Cutting out the Middleman, with WordPress

For the past few years, the only posts I’ve written in this blog have been about this blog, and this post is no different. I make up for it in lack of volume: I’m averaging about one post a year.

Two years ago, I wrote about how I’d finally (almost) gotten my static blog all set up the way I wanted it, complete with self-hosted, open-source commenting functionality. Yay!

One year ago, I dumped some quick notes about how I’d re-homed my blog to Github Pages and wired it up to Github’s Travis CI service such that pushing posts or updates to my blog’s git repo would trigger a build and refresh of my site. Yay!

Of course, I still had some things to figure out, and while I eventually figured out most of it, I wasn’t blogging — I’d think about my blog, and my thoughts would immediately turn to distraction over hosting and customization and maintenance. If I’m actually going to write here, I should try to make the experience as smooth as possible, with fewer non-writing avenues around to distract me.

Middleman Retrospective

A few weeks ago, I was reflecting on my too-static blog, and on my general blog desires, which haven’t really changed since I switched away from WordPress:

(listed in order)

  1. I don’t want to admin a dynamic web app
  2. I don’t want to write/edit post in HTML
  3. I want to use open source software
  4. I want to be able to customize my blog
  5. I want an easy editing/publishing experience
  6. I want to maintain commenting support

With my Middleman-based setup, I had point one nailed. Static HTML FTW. Point two, also nailed. I wrote in either AsciiDoc or Markdown. Point three, nailed.

Point four… not really nailed. Maybe… stapled? Basic customization chores, like figuring out how to add a simple sidebar, took a long time for me to figure out, and each question I answered led to other questions. As I Googled around for answers and fiddled endlessly with CSS, my thoughts often turned to a “retreat” back to WordPress, with all its point-and-clickitude.

Point five, the easy publishing experience, also nailed. The git repo to CI to github pages process I set up worked really well, and the middleman blog-writing UI that Garrett wrote is really awesome.

Point six I had working, using Juvia comments, which, being open source software, kept me in line with point three, but took me out of compliance with point one — I didn’t want to maintain some dynamic, mysql-backed web application just for my blog, and yet, my Juvia comments instance was just that. And, as a bonus, since I first deployed it, the Juvia project has been orphaned.

WordPress: A New Hope

I mentioned above that in dark moments, I felt tempted by a return/retreat to WordPress.

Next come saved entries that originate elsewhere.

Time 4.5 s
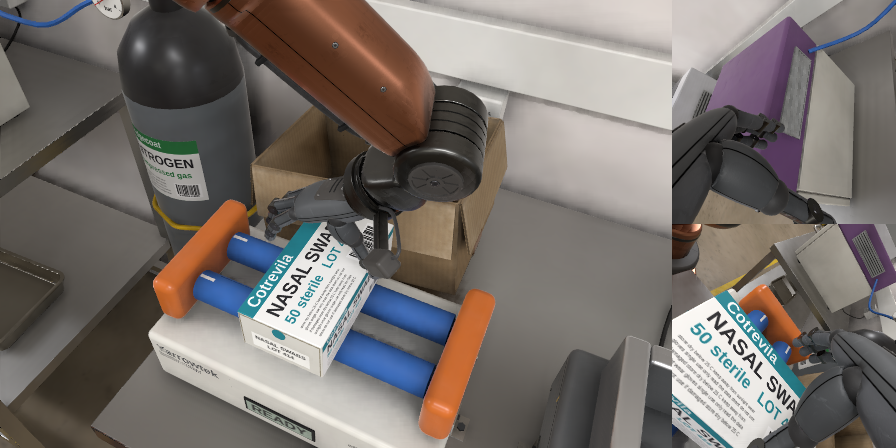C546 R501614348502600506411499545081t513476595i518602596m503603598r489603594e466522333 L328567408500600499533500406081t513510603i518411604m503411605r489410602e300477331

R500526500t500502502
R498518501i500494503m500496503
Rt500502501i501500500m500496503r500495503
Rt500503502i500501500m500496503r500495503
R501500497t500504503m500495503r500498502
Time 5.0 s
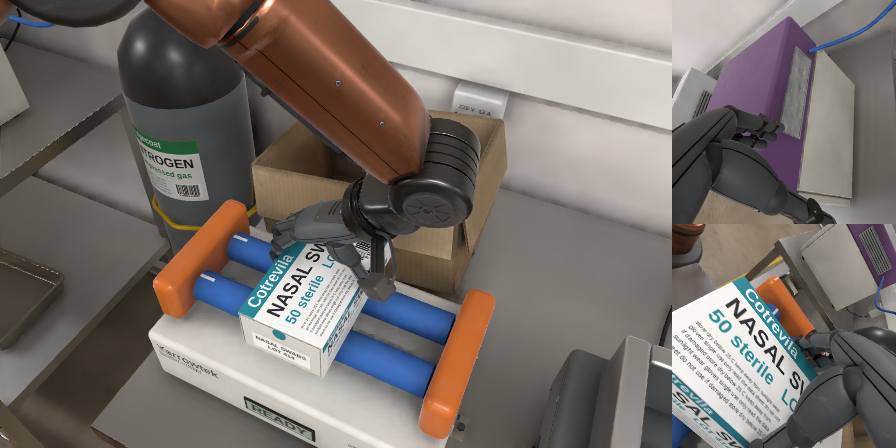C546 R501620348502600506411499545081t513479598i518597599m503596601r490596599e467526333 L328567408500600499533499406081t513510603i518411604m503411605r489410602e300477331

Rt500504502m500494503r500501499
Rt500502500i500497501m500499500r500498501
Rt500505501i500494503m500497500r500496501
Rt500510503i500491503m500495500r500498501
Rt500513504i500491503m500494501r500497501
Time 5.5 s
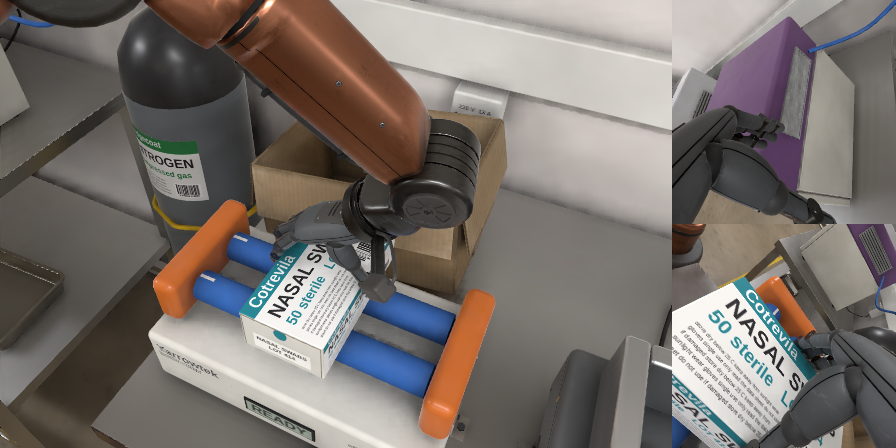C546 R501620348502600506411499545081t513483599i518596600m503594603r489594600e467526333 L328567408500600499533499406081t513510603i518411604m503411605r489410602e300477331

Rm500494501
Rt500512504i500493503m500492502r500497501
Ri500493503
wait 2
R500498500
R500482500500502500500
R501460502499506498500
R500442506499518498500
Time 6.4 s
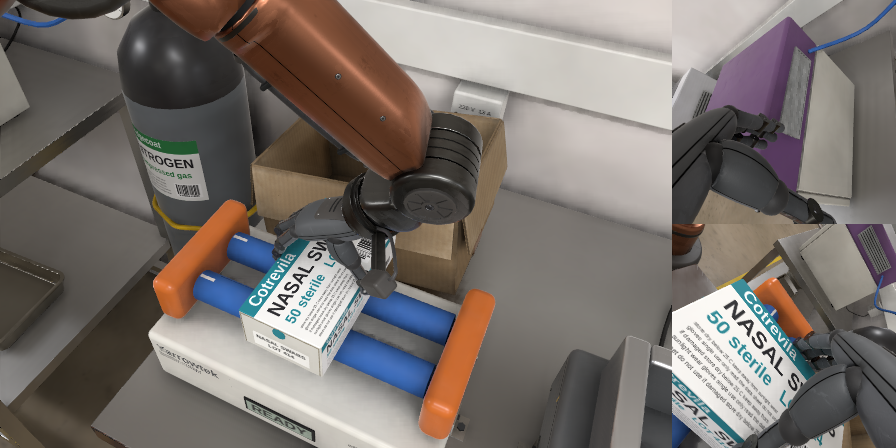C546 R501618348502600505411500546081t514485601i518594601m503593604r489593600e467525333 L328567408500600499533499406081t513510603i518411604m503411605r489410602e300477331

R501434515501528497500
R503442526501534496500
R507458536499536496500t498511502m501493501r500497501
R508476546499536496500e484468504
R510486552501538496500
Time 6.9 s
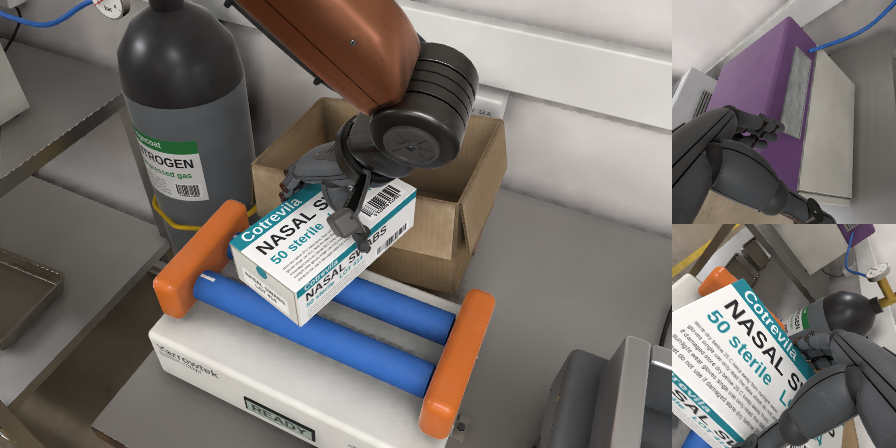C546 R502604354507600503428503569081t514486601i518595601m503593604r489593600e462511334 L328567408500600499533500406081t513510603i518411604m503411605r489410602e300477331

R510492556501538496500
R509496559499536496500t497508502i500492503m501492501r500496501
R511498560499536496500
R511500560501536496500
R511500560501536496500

I figured I could use the wordpress.com service, which would satisfy my nothing-to-admin, open source, commenting, and publishing ease requirements. A combination of the many nice-looking, built-in WordPress themes and widgets, along with the (paid) option of tweaking theme CSS and whatnot, promised to satisfy my customization needs, as well.

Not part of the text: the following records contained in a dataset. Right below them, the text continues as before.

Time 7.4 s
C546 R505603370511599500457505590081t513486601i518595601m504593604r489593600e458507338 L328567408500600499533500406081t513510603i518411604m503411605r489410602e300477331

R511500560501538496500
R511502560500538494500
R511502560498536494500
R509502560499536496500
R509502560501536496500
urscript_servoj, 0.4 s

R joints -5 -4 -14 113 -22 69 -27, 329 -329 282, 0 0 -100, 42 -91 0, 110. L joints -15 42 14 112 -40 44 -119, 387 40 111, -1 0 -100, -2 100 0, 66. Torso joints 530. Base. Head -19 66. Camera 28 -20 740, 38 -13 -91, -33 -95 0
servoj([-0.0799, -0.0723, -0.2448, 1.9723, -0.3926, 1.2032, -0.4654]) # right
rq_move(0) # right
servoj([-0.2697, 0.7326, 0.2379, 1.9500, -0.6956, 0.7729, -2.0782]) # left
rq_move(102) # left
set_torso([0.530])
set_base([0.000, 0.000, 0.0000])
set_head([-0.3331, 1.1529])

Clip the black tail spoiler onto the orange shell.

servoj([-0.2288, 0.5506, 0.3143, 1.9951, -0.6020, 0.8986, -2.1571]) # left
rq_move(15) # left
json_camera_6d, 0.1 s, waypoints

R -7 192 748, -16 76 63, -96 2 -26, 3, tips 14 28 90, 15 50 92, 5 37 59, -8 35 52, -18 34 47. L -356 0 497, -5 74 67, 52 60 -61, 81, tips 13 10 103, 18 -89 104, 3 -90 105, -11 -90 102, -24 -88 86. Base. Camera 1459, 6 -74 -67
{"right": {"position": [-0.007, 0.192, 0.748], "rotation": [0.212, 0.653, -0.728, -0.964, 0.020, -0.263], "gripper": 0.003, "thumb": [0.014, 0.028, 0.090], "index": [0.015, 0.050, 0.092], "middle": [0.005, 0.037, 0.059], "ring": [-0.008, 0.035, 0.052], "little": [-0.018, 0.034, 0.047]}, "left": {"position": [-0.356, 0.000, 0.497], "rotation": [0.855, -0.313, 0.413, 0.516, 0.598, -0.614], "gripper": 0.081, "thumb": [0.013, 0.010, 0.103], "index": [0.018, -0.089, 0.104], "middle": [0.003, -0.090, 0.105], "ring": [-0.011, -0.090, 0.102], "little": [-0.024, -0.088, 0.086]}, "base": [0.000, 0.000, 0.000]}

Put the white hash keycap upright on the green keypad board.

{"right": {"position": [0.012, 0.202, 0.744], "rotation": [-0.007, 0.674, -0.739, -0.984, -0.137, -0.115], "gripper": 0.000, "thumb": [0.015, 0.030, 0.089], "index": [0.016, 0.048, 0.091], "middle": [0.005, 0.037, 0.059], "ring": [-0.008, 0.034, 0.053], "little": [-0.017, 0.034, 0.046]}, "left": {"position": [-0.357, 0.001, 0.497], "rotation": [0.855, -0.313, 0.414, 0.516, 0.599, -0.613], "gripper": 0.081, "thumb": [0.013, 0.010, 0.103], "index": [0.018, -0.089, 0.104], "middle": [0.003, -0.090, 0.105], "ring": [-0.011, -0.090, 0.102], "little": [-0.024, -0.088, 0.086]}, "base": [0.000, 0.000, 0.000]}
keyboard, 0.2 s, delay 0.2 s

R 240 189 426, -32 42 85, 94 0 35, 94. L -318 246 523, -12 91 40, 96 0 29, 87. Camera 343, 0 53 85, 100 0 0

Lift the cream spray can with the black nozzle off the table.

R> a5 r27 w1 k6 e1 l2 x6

Still, I really didn’t want to write posts in HTML, or have to hand-edit the HTML of the WordPress WYSIWYG editor. I love how markdown can be pasted straight into a email, as plain text, and remain totally readable.

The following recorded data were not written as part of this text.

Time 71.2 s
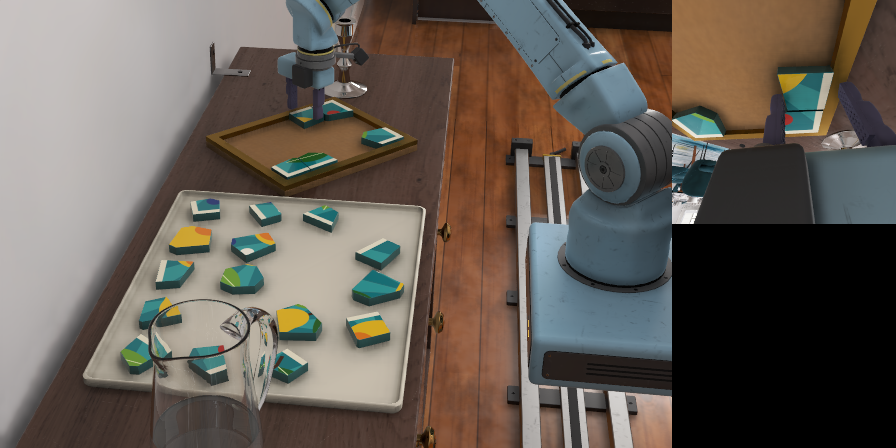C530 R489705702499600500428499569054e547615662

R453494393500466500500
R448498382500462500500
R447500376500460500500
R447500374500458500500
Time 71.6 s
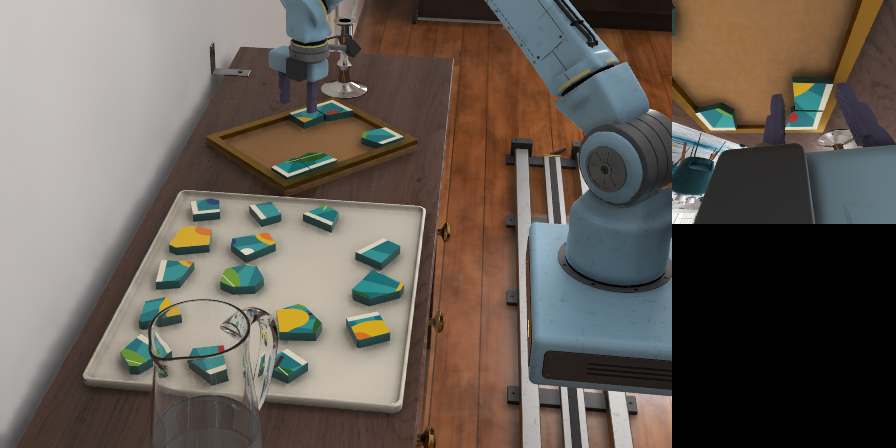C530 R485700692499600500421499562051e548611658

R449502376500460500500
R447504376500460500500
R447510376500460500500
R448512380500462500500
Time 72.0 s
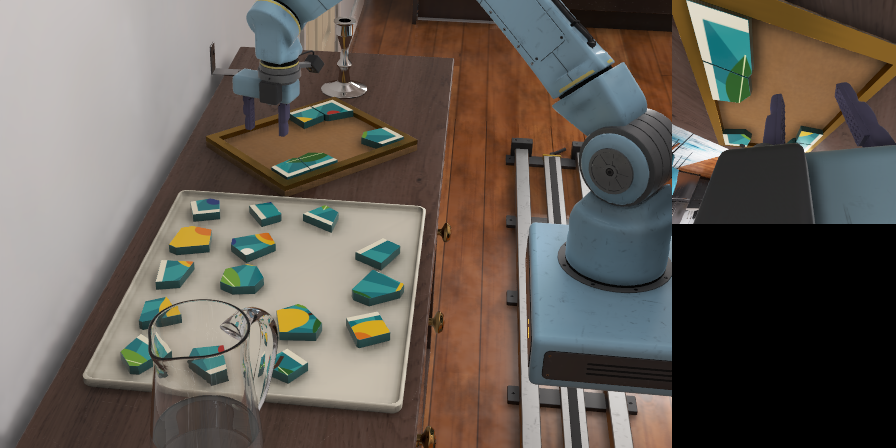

It turns out that about two weeks after I quit using WordPress, the project added a “write in markdown” option to the software. You check a box somewhere, and the write-in-HTML tab in the UI becomes a write-in-markdown tab. So, that’s point two, nailed.

I signed myself up for the $99 premium WordPress subscription, which seems like a lot of money, but comes out to less than my WWE Network and Marvel Unlimited subscriptions, and goes to a company that creates and supports open source software, so… I’ll give it a year.

Getting rolling again with WordPress was easy. I pointed my domain in the right direction, picked out a theme I liked, sucked in most of my old posts from WP backups, converted the very few new ones, and modified my static posts sitting on github pages to redirect permanently over here.

We’ll see how this return to WordPress, now with markdown support and full SaaSification, affects or does not affect my personal blogging. There’s a non-zero chance I’ll be back in November 2016 to tell you all about my new LiveJournal odyssey.